An Open Letter To My Students/Friends

Pgs. 20-21

An open letter to my students and friends:

Be good to yourself. Enjoy life…and be happy. Simple as that. No distracting jargon. No gobbledygook. No costly hours of non-productive counseling. No “can you top this?!” misery groups to prolong and exaggerate your problems deriving from negative, self-destructive habits. No excuses. No crapola.

Just open your eyes and ears and hearts. Step into the sunshine and the rain; be refreshed. Cleanse your stagnating or sagging spirit…alone, or with sources of positive and caring support, i.e. good writers, life-wish support groups, friends, loved ones who already understand and live healthy lives. Avoid negative, troublesome, sick sources who can spread the destructiveness of their death-wish.

open your arms wide to the world. Close your mouth, and listen. Listen with al of your senses; listen from within. Look around you and see life as it is, and how it can be. Think. Learn. Be curious. Discover. Appreciate. Consider the many possibilities of what life has to offer, and what you can do in return. Explore. Attempt. Don’t open your mouth.

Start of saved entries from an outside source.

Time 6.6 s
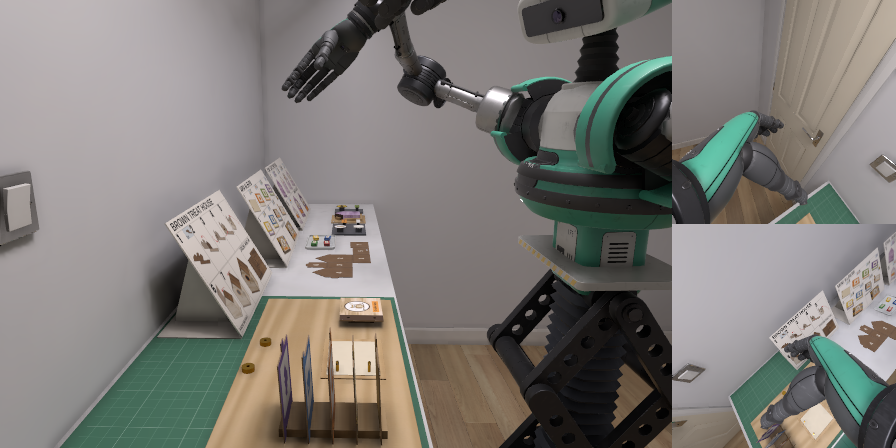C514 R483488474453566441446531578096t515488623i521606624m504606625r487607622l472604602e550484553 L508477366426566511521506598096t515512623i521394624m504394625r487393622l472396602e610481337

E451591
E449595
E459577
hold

Not until, and when, you have something worth saying…an intelligent question, an observation based on what you see and are learning, a kind word for someone, a pleasant greeting from the heart, or a simple declaration of appreciation.

Just think of how quiet and peaceful our world would be, if folks all embarked on this simple and wholesome adventure. My, my, my. What remarkable changes we might see! Can you imagine what might happen?

If you can learn to be good to yourself (and not at the expense of others, mind you!), the logical progression would be a tendency to be good to others. If you decide to be honest with yourself, the possible effect would be an inclination to be generally honest with others. If you make it your own responsibility to live moderately and well, the natural consequence would be a disinclination to make excuses for your own errors in decision-making and behavior, instead passing responsibility for your actions on to others. Does all of this sound possible? Does it appeal to you? Does it seem worth trying?

Pgs. 21-23


Just for fun…and practice…a typical lesson enjoyed by my high school students of English. Join us!

    “The Key to Seventeen”

I rummaged in my pocket for whatever I could find,
Just feeling kinda lonely with the wrong things on my mind.
And there among the hair pins, the pennies and the dimes…
I came across a small jade key for which I write this rhyme.
For she had been a maiden
So many years ago,
Though still within her gentle heart
There burned a fervent glow.
At seventeen the sweetheart
Of a lad of tender ways,
She simply had been unaware
Of real love these days.
Unwisely did she scorn his smile
And chose instead another
With whom she had to marry,
For she would be a mother.
Gone the possibility
Of being loved with care,
For judgment weak at such a time
Was like a foolish dare.
She wasted precious years gone by
Without a man’s real caring,
But for the son she bore so well
Whose friendship she’s now sharing.
Gone at last the wedding band,
The bonds which held her fast…
And healed are the deepest wounds
Inflicted through the past.

We see her now, a maiden,
Still poised upon the brink…
And now she tends her garden
Of youthful blooms I think.
She teaches them to first explore
The depth of inner beauty,
For her a journey filled with care…
Both privilege and duty.
At seventeen they question
What lies behind each door
And wonder…since she’s been there…
Can they perhaps do more?
To know themselves for who they are,
To know their inner heart,
To first develop, then mature,
Before they wisely start…
To open up the first right door
And choose with eyes that see
The choice they make will be the one
That fits this small jade key.

1. Do you understand clearly these terms in context?



2. Specific comprehension:

    a)Describe the opening situation.
    b)What weak judgment had the maiden exhibited, in her earlier years?
    c)What action did she take, to improve her life?
    d)What is the outcome?
    e)What is the maiden’s current situation?
    (by using strong positive judgment or decision-making)

3. Personal response:

    a)What do you think is symbolized by the small jade key?
    b)What is the significance of the title, “Key to Seventeen”?
    c)How do you relate this poem to your life or viewpoint?
    d)What does “door” symbolize to you?
    e)What do you think prompted the writer to share this poem with you?

4. Vocabulary growth: choose any three terms, and use each one in a sentence, thereby indicating your understanding of how to use these terms.
Bonus: Write your own question involving some facet of this poem.